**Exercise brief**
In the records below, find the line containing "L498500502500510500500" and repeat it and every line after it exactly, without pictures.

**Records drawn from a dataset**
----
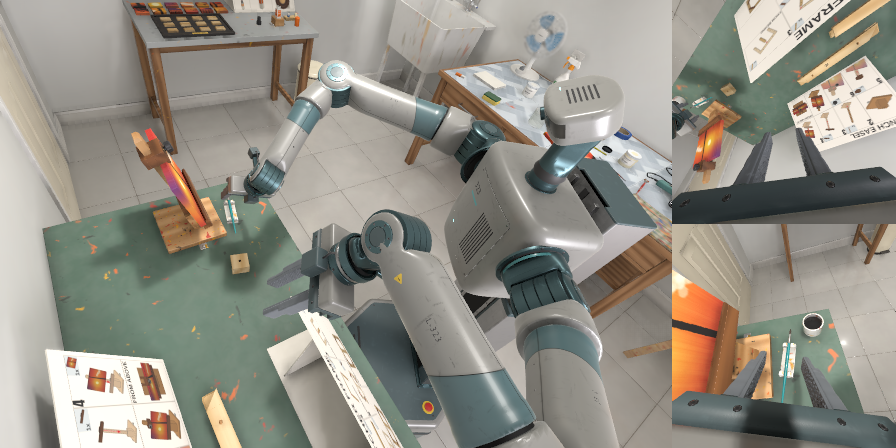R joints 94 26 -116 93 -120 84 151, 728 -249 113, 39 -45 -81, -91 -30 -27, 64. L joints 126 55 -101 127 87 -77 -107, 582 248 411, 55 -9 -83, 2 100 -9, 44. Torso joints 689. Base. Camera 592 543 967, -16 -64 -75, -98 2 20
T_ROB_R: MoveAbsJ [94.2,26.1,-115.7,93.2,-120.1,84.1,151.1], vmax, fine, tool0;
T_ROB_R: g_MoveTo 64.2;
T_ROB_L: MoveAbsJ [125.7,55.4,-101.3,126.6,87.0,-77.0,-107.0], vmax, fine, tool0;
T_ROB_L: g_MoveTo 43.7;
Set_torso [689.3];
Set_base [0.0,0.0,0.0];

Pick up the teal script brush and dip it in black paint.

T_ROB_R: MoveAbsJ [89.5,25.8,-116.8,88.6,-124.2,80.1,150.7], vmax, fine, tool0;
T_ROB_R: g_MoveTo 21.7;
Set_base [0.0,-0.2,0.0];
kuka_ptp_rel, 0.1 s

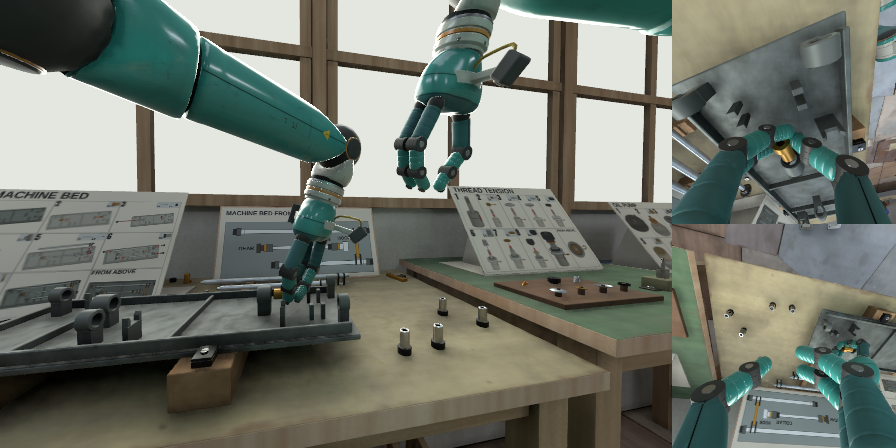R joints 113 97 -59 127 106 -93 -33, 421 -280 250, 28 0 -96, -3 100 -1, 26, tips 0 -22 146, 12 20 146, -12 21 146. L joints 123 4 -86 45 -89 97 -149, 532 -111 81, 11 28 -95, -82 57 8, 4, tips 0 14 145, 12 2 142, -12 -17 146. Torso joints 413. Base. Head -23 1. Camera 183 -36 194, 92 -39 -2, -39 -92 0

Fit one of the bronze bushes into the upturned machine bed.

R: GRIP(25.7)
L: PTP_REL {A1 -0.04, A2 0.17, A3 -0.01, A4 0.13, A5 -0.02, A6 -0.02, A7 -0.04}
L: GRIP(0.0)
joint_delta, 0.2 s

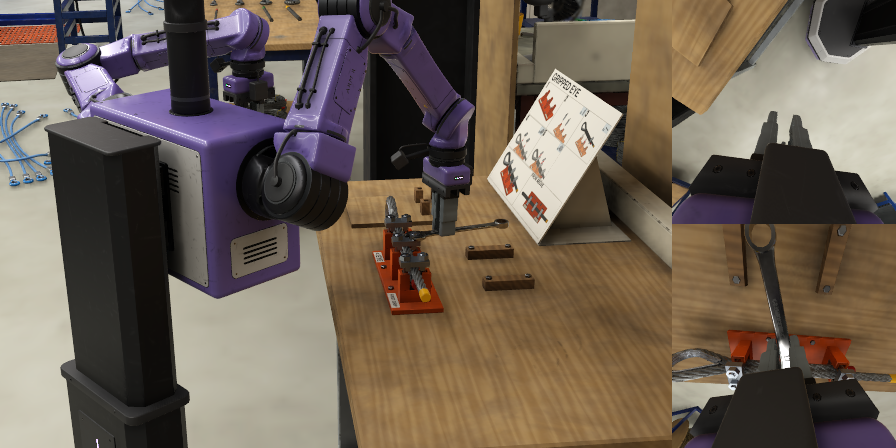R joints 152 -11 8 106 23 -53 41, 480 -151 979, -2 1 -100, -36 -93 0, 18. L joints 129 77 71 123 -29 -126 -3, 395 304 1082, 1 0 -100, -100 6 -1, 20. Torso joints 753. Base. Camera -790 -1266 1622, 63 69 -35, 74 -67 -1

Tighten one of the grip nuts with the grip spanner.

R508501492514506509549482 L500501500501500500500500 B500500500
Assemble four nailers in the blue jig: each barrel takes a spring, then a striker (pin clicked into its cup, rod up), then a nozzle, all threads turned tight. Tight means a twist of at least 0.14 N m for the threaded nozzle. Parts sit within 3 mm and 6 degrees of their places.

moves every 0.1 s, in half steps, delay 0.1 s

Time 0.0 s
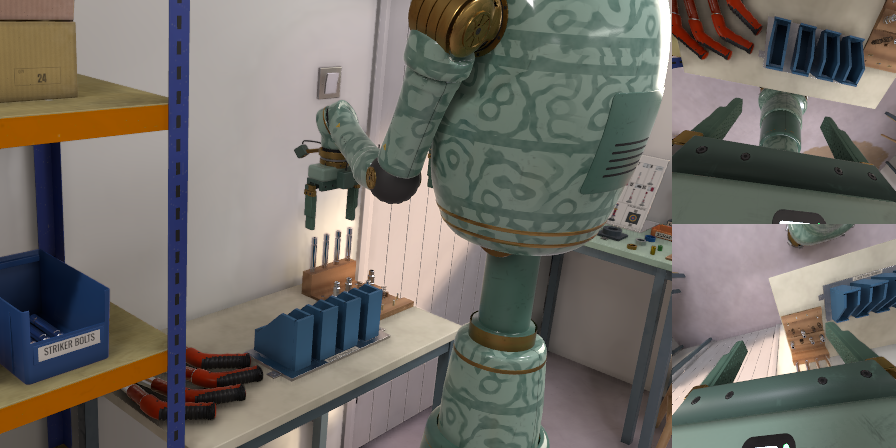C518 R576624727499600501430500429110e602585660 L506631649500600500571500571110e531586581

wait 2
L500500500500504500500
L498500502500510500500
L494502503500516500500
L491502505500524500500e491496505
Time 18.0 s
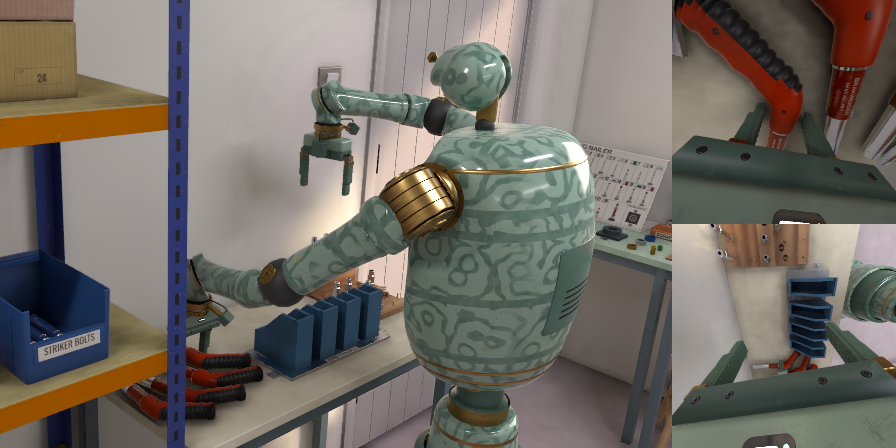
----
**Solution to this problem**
L498500502500510500500
L494502503500516500500
L491502505500524500500e491496505
Time 18.0 s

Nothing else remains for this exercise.